Disparities in Health Access Through the Lens of the Latino Community

THINQ at UCLA
THINQ at UCLA
Published in
6 min readFeb 24, 2022

By Jasmin Gutierrez

In 2021, Latinos accounted for over fifty percent of the United States’ demographic growth. Currently, Latinos comprise nearly nineteen percent of the United States population, making them the second-largest minority group [2]. The Latino population is comprised of vibrant cultures and resilient communities whose historical roots have forever shaped America. They are the backbone of America as many of them fill critical workforce gaps in labor short industries. Despite their prominent contributions to American culture, barriers to medical care have generated notable disparities in the quality of health provided. In some instances, access itself is unattainable [3]. The aforementioned barriers include language, cultural beliefs, lack of insurance, and citizenship status. These barriers coupled with the medical racism present in hospitals and medical clinics heighten the lack of cultural competence that contributes to the devaluation of Latino-identifying individuals. America’s Healthcare System must recognize the factors that disproportionately affect minority groups so that future individuals, Latino or non-Latino identifying, are not victims of the same injustices.

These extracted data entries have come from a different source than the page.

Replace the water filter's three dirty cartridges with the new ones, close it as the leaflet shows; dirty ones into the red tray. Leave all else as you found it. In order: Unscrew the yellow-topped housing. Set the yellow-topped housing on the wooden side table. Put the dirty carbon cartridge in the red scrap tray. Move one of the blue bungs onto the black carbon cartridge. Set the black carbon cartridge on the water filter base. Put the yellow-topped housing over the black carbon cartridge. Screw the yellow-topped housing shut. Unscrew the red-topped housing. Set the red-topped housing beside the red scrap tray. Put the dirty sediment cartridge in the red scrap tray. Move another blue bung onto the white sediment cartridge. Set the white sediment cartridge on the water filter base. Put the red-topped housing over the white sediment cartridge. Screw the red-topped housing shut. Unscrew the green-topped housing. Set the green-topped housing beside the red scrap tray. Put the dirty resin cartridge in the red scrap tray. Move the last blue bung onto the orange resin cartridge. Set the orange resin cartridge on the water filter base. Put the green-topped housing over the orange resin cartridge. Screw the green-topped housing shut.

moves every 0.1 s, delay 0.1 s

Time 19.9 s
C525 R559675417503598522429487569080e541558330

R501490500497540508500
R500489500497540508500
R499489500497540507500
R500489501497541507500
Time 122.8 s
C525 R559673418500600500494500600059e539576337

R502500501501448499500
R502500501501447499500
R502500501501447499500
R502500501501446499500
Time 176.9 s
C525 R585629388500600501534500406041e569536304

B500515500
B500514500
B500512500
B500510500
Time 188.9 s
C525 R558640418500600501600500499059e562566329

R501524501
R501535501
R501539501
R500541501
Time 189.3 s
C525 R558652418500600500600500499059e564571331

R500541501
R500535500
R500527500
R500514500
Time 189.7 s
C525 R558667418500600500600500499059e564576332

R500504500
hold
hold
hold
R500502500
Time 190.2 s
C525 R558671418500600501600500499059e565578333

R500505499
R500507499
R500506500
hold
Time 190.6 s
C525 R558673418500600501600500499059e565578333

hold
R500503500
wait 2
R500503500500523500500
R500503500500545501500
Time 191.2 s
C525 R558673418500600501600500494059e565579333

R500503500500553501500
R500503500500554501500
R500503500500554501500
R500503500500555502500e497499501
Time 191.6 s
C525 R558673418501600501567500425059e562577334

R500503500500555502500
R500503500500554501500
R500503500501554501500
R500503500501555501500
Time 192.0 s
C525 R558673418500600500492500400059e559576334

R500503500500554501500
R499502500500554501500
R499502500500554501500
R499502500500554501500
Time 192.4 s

An overwhelming majority of Latinos in the United States are not bilingual, with Spanish being their primary language. In fact, the United States holds the title of having the second largest population of Spanish speakers with numerous senior citizens and older generations, who are more likely to be limited in English proficiency [5]. Many also rely on their children to be translators. However, in a medical setting, where terminology is complicated and emotions are heightened, a lapse in translation is inevitable. A language barrier weakens the connection between patient and physician, leading to an added layer of difficulties and a secondary level of care.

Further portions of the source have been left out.